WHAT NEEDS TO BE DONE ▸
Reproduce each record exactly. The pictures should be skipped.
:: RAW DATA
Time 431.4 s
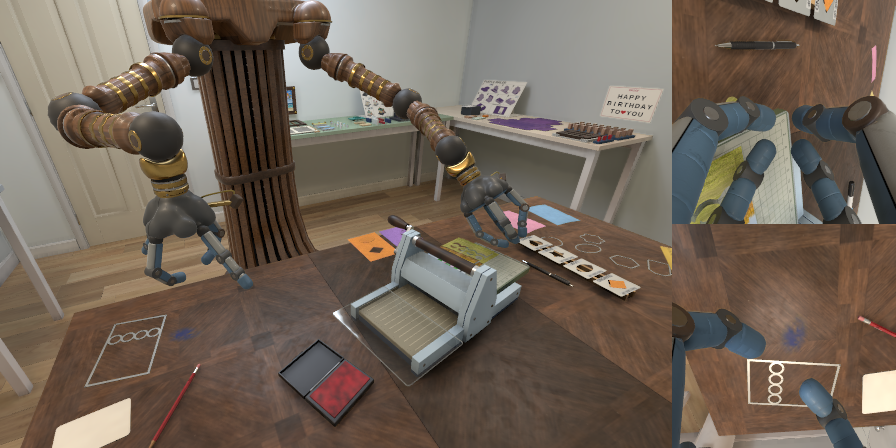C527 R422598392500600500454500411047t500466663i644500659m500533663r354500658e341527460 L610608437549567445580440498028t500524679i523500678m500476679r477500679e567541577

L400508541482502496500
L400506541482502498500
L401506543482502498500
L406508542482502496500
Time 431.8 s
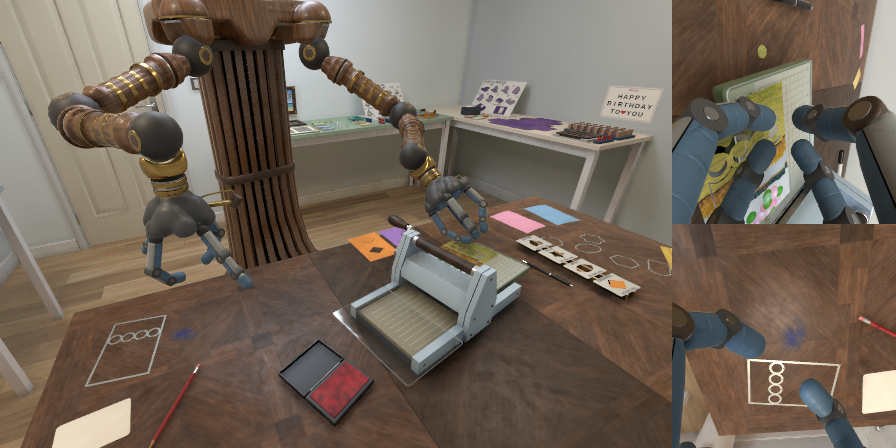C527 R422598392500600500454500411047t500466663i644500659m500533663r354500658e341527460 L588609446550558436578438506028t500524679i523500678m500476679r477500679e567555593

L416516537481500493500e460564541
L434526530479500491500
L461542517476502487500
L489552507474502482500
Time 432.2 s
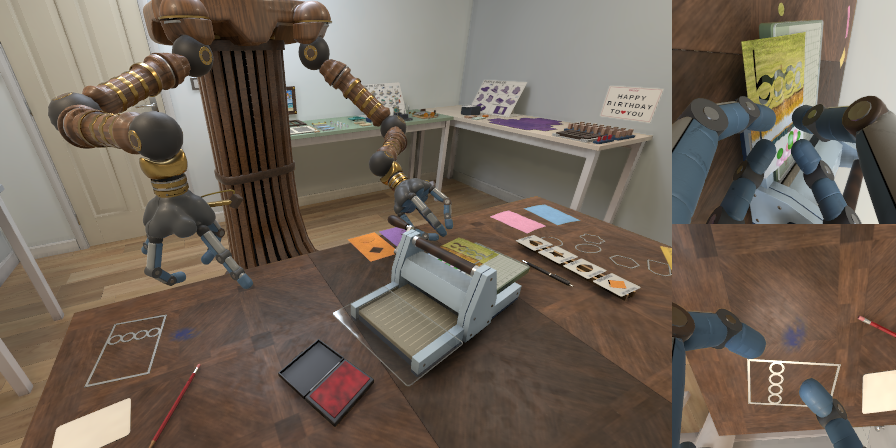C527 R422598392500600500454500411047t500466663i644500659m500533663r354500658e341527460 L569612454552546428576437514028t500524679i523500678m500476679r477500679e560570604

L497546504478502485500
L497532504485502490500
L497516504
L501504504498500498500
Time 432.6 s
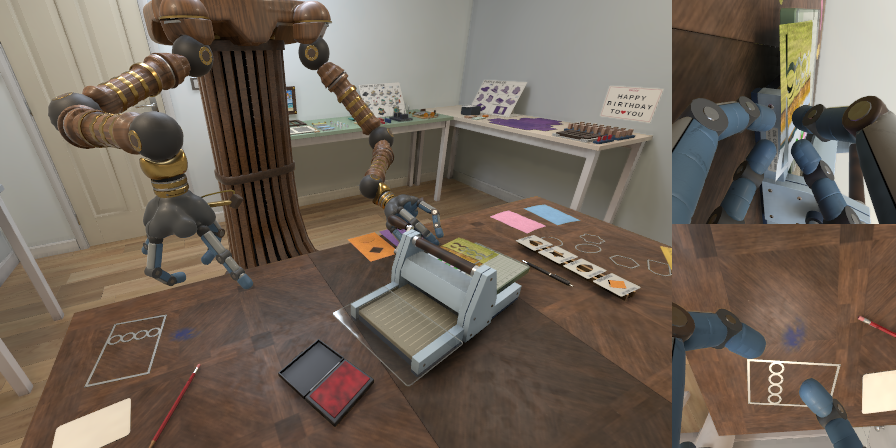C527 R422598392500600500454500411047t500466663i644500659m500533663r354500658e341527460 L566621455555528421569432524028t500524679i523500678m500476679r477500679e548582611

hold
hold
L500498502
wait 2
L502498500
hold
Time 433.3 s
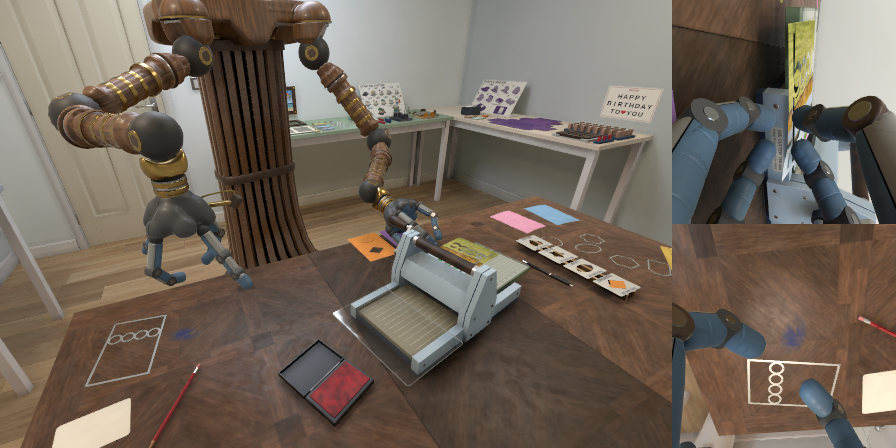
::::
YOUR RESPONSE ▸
Time 431.4 s
C527 R422598392500600500454500411047t500466663i644500659m500533663r354500658e341527460 L610608437549567445580440498028t500524679i523500678m500476679r477500679e567541577

L400508541482502496500
L400506541482502498500
L401506543482502498500
L406508542482502496500
Time 431.8 s
C527 R422598392500600500454500411047t500466663i644500659m500533663r354500658e341527460 L588609446550558436578438506028t500524679i523500678m500476679r477500679e567555593

L416516537481500493500e460564541
L434526530479500491500
L461542517476502487500
L489552507474502482500
Time 432.2 s
C527 R422598392500600500454500411047t500466663i644500659m500533663r354500658e341527460 L569612454552546428576437514028t500524679i523500678m500476679r477500679e560570604

L497546504478502485500
L497532504485502490500
L497516504
L501504504498500498500
Time 432.6 s
C527 R422598392500600500454500411047t500466663i644500659m500533663r354500658e341527460 L566621455555528421569432524028t500524679i523500678m500476679r477500679e548582611

hold
hold
L500498502
wait 2
L502498500
hold
Time 433.3 s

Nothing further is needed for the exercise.